= Jane Slowey =

Jane E. Slowey (died 2017) was a British charity worker who was the Chief Executive of The Foyer Federation.

Jane Slowey became Chief Executive of the young people's housing charity The Foyer Federation in 2004. She was Chair of 'Skills – Third Sector', a national charity that champions skills development among volunteers and paid staff in voluntary organizations, charities and social enterprises. Slowey was Vice Chair of the National Council for Voluntary Organisations from 2003 to 2008. She was previously chief executive of Birmingham Voluntary Youth Service Council. Slowey was the Vice Chair of the West Midlands Regional Assembly. She was an elected Labour councillor on Birmingham City Council from 1988 to 1992 and from 1994 to 1998, and chaired the Community Affairs Committee of the Council. Slowey stood as Labour candidate in the 1992 general election for the Birmingham Hall Green constituency, coming in second place.

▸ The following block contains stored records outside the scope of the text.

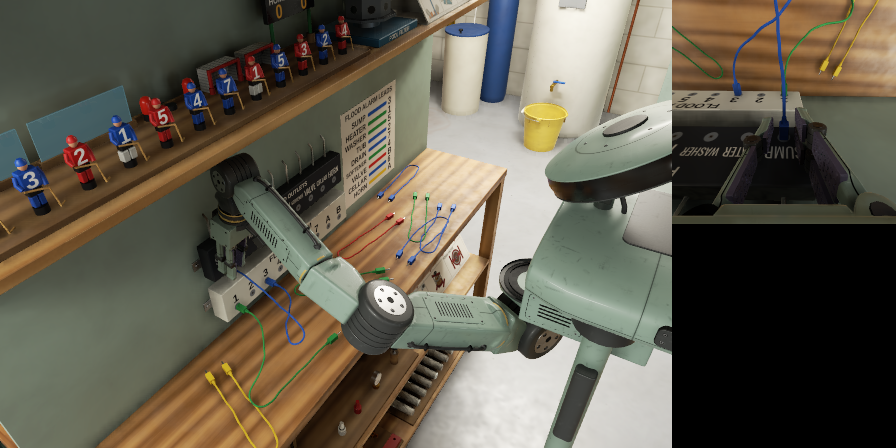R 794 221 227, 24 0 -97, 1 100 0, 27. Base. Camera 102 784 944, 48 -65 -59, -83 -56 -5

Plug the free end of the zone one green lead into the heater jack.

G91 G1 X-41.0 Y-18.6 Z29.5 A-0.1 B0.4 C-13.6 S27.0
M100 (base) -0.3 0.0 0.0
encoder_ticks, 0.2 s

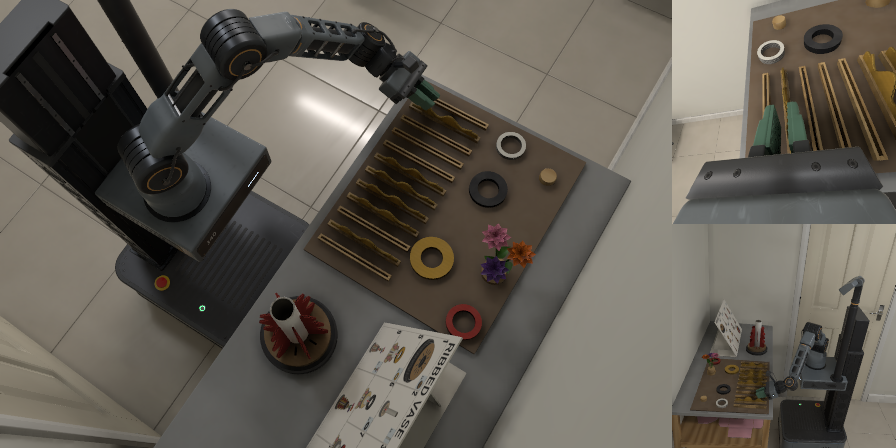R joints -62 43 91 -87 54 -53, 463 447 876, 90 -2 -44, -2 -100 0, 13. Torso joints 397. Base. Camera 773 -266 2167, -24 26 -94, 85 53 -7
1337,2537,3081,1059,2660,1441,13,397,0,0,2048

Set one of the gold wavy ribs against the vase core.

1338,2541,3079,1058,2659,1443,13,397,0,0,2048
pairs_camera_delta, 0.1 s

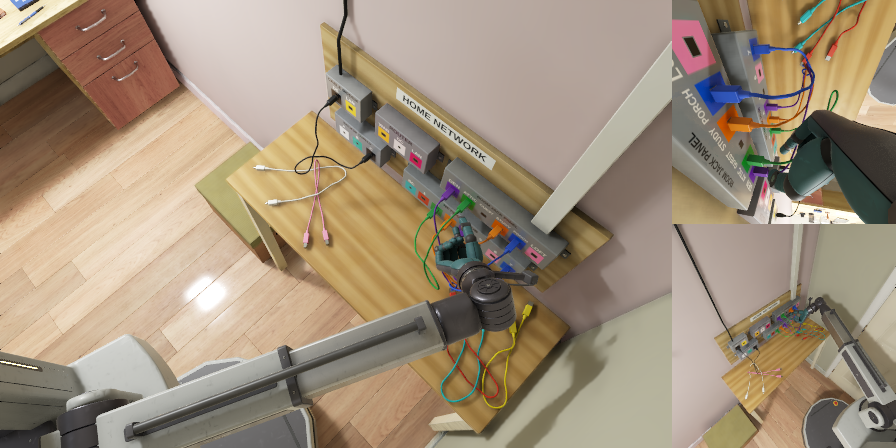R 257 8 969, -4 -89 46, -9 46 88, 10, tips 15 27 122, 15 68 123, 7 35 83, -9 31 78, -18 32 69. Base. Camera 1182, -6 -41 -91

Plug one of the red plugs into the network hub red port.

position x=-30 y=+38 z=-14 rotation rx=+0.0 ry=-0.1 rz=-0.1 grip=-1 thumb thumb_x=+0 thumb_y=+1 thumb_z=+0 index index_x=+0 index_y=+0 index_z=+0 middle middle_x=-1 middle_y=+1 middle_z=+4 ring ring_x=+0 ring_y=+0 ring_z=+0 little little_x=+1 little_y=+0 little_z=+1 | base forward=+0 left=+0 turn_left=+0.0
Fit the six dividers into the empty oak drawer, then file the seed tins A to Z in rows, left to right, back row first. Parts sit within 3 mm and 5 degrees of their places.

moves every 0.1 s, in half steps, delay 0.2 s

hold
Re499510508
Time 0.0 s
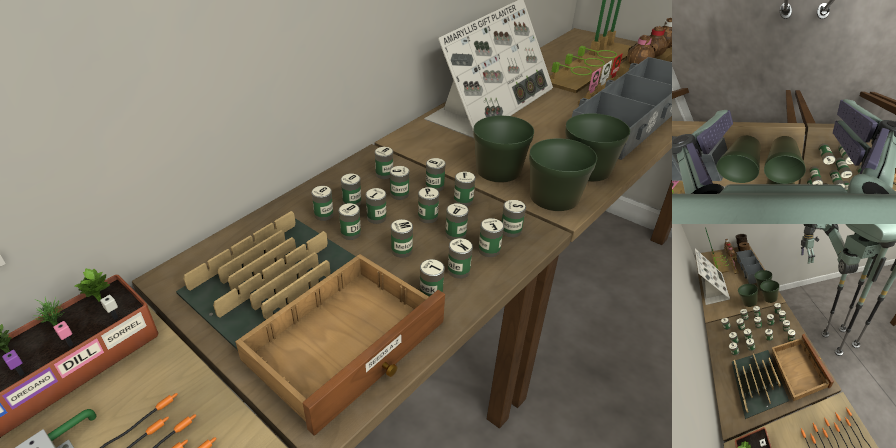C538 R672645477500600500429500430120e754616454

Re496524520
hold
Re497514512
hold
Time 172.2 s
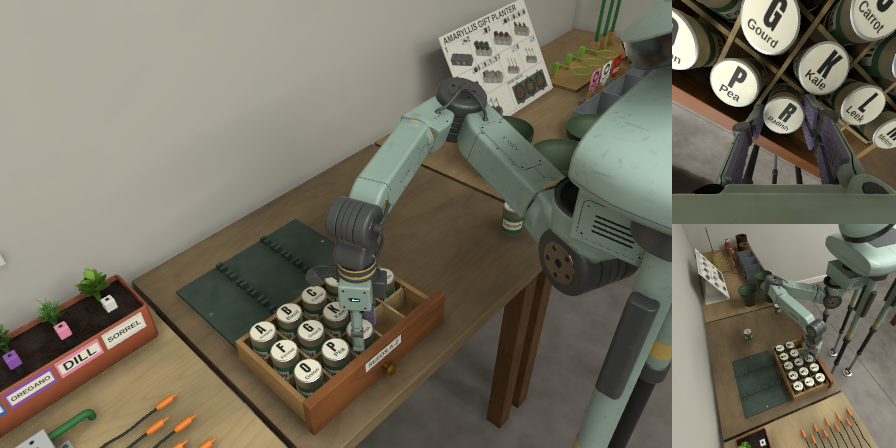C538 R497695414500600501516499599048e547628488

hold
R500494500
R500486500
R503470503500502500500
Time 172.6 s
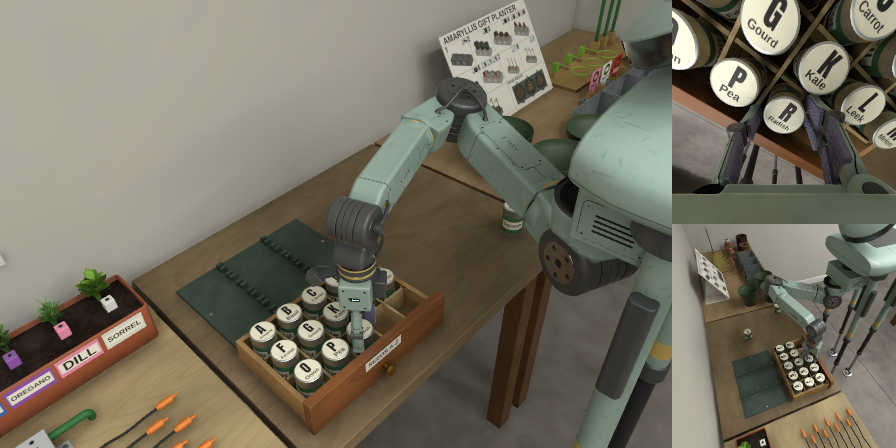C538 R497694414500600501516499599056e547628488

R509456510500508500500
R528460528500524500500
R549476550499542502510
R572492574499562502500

Slowey was appointed a Commander of the Order of the British Empire for services to disadvantaged young people in the 2009 Birthday Honours. She was awarded the honorary degree of Doctor of Laws by Newman University for her contribution to the third sector and charitable works. She was also awarded an honorary degree of Doctor of the University (DUniv) by the University of Birmingham in 2014.

Jane Slowey graduated from Birmingham University in 1974 with a BA degree in French and Italian. She sang in the Parliament Choir. She was married to Birmingham Northfield MP Richard Burden.

Jane Slowey died of cancer on 7 October 2017.